You are viewing a plain text version of this content. The canonical link for it is here.
Posted to issues@ignite.apache.org by "Nikolay Izhikov (Jira)" <ji...@apache.org> on 2020/04/17 07:46:00 UTC
[jira] [Updated] (IGNITE-12605) Historical (WAL) rebalance can
start on a cleared partition if some baseline node leaves the cluster and
then joins back.
[ https://issues.apache.org/jira/browse/IGNITE-12605?page=com.atlassian.jira.plugin.system.issuetabpanels:all-tabpanel ]
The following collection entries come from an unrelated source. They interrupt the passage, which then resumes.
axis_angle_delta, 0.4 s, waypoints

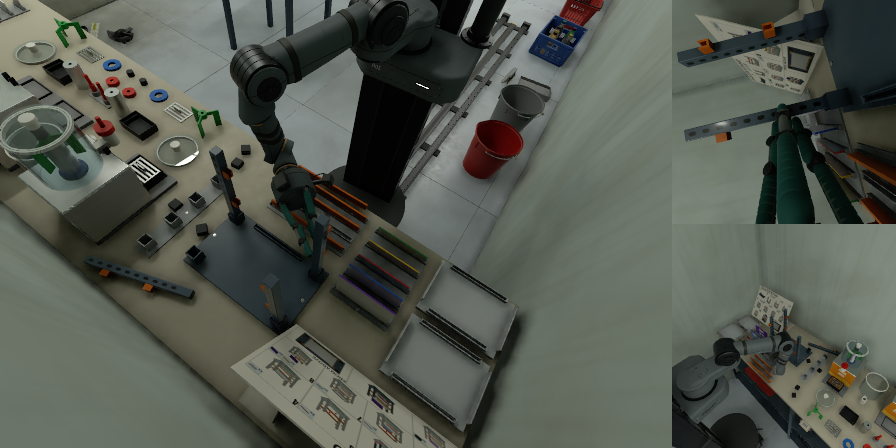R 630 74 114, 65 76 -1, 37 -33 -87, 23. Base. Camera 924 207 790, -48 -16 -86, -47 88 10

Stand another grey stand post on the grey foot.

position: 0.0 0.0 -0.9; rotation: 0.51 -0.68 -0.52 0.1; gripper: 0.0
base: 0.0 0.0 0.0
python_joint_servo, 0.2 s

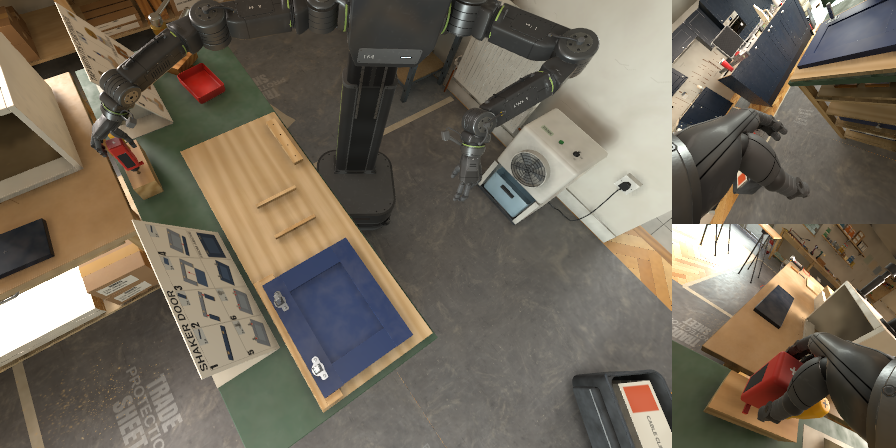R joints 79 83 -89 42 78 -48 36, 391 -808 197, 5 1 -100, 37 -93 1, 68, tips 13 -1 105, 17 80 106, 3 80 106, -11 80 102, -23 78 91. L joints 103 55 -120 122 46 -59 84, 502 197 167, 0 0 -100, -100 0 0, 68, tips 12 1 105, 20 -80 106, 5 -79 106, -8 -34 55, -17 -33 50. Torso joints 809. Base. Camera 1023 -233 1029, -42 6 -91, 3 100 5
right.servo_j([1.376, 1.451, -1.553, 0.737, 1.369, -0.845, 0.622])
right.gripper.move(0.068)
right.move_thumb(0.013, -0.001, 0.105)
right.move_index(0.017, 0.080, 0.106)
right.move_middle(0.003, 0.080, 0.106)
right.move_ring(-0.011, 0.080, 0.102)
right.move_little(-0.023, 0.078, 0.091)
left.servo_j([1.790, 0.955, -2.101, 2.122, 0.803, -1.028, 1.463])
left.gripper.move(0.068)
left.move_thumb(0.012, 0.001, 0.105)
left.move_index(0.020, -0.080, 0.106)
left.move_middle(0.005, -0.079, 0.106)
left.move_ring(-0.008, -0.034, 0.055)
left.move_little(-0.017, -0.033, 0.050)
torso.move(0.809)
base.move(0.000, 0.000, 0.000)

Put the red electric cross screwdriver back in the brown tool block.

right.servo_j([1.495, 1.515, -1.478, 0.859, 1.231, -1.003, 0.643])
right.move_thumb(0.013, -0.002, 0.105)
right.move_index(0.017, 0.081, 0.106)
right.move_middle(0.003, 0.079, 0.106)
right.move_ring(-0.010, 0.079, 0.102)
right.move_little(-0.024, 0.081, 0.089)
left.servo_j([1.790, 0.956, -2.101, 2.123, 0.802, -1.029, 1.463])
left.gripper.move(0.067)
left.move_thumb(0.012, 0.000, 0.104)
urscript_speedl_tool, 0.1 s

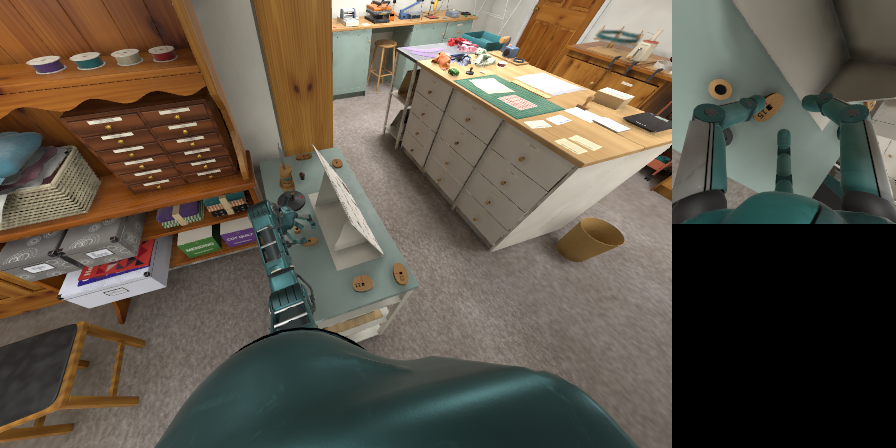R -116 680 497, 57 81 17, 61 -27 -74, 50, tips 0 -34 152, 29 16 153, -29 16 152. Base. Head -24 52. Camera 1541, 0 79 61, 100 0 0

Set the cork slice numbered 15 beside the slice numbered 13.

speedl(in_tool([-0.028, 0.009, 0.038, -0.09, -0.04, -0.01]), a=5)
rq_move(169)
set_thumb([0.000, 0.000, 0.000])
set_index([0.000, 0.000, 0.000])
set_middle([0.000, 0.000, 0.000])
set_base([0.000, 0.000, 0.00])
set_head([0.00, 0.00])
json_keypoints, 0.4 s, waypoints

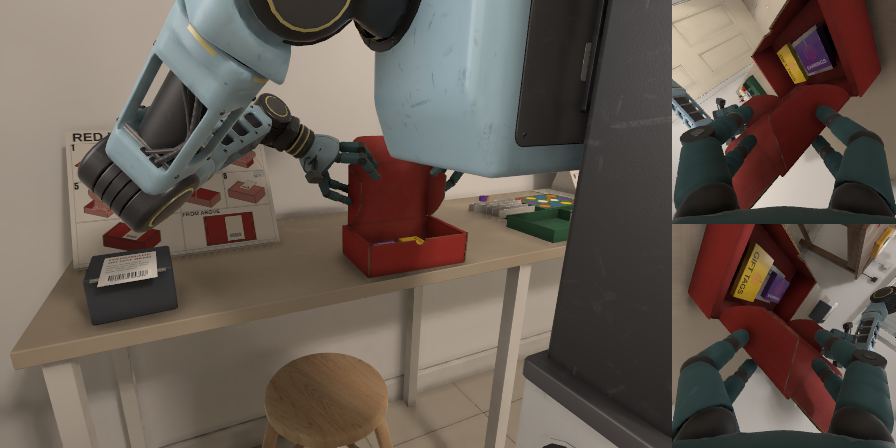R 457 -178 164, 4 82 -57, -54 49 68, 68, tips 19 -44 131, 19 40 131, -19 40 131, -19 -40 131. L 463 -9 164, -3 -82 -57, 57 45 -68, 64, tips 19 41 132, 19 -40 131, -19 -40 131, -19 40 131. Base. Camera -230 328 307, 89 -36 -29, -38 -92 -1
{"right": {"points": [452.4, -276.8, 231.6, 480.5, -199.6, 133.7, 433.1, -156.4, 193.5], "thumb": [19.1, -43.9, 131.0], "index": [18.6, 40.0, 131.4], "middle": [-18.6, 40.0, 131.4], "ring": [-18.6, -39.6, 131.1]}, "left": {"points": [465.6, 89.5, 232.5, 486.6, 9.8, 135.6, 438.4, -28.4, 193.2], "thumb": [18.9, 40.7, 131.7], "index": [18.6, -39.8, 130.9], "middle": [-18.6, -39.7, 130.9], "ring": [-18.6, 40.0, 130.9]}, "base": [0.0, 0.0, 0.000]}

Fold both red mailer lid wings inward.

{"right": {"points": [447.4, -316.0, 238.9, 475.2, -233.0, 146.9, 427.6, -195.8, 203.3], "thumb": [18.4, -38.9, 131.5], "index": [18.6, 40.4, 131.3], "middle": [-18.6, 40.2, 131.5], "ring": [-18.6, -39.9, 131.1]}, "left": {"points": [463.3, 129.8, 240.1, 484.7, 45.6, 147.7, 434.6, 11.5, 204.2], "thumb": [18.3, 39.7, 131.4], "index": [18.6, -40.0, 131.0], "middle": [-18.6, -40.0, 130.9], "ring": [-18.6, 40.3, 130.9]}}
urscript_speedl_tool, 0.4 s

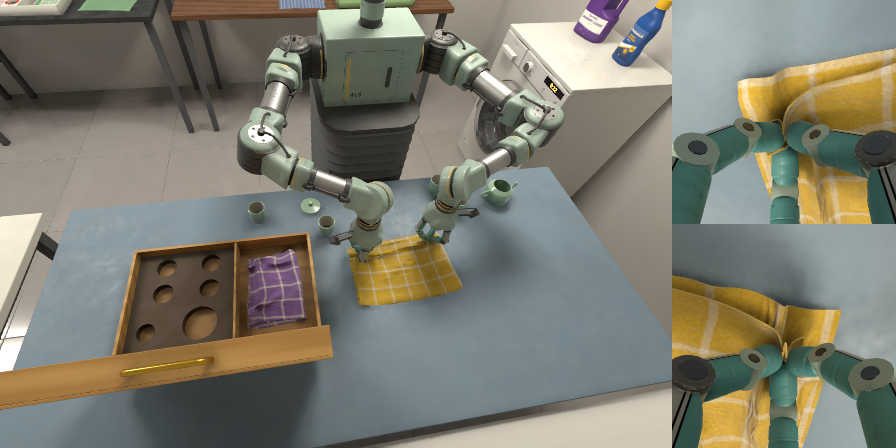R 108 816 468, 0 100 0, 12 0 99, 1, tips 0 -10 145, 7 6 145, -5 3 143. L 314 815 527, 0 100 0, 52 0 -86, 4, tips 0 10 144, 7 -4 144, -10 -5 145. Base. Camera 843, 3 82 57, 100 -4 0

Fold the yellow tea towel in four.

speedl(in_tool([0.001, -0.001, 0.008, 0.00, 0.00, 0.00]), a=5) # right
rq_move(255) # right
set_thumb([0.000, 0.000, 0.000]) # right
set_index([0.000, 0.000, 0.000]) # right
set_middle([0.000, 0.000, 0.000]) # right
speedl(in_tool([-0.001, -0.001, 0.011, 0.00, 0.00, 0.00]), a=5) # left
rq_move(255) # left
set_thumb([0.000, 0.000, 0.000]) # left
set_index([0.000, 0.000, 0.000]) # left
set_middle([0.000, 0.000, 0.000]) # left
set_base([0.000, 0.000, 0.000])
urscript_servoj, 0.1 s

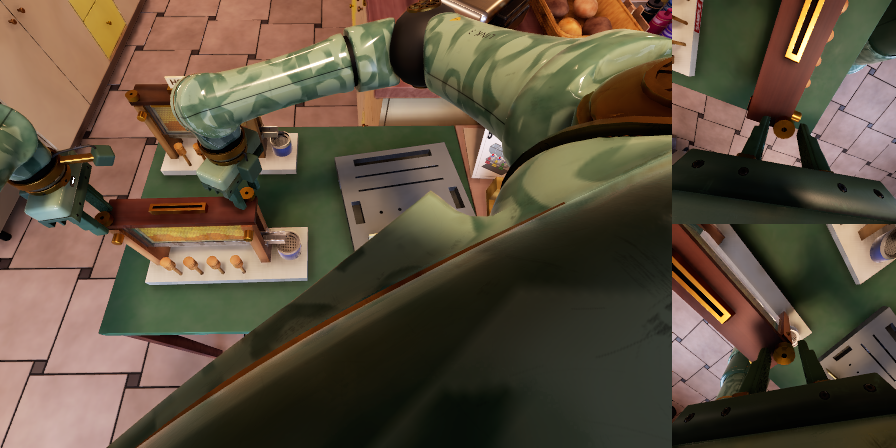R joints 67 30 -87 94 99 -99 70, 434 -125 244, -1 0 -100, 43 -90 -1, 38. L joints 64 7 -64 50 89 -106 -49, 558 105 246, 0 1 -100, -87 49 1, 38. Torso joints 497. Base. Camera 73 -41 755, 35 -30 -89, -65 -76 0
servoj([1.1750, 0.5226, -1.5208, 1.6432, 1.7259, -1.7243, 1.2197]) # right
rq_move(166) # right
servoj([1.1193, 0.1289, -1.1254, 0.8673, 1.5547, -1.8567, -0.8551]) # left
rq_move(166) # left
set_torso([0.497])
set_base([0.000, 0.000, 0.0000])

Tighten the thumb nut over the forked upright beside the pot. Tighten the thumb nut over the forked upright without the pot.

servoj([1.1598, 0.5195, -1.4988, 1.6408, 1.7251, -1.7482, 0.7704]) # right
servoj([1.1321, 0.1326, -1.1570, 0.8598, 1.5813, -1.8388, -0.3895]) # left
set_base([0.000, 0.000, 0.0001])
Nikolay Izhikov updated IGNITE-12605:
-------------------------------------
Fix Version/s: 2.8.1
> Historical (WAL) rebalance can start on a cleared partition if some baseline node leaves the cluster and then joins back.
> -------------------------------------------------------------------------------------------------------------------------
>
> Key: IGNITE-12605
> URL: https://issues.apache.org/jira/browse/IGNITE-12605
> Project: Ignite
> Issue Type: Bug
> Affects Versions: 2.9
> Reporter: Pavel Pereslegin
> Assignee: Pavel Pereslegin
> Priority: Major
> Fix For: 2.9, 2.8.1
>
> Attachments: WalRebalanceOnCleanPartitionReproducerUnstable.java
>
> Time Spent: 20m
> Remaining Estimate: 0h
>
> _(scenario: cluster with 3 nodes, node3 starts historical rebalancing and then node2 leaves cluster)_
> On partition map exchange initiated by baseline node leaving, the historical supplier is not provided in the full message (assignPartitionStates() isn't called on coordinator when a node leaves). Since we don't have a historical supplier "historical" partition scheduled for clearing, then when a node joins back assignPartitionStates() is called and we have a supplier for historical rebalance, but partition may be cleared already.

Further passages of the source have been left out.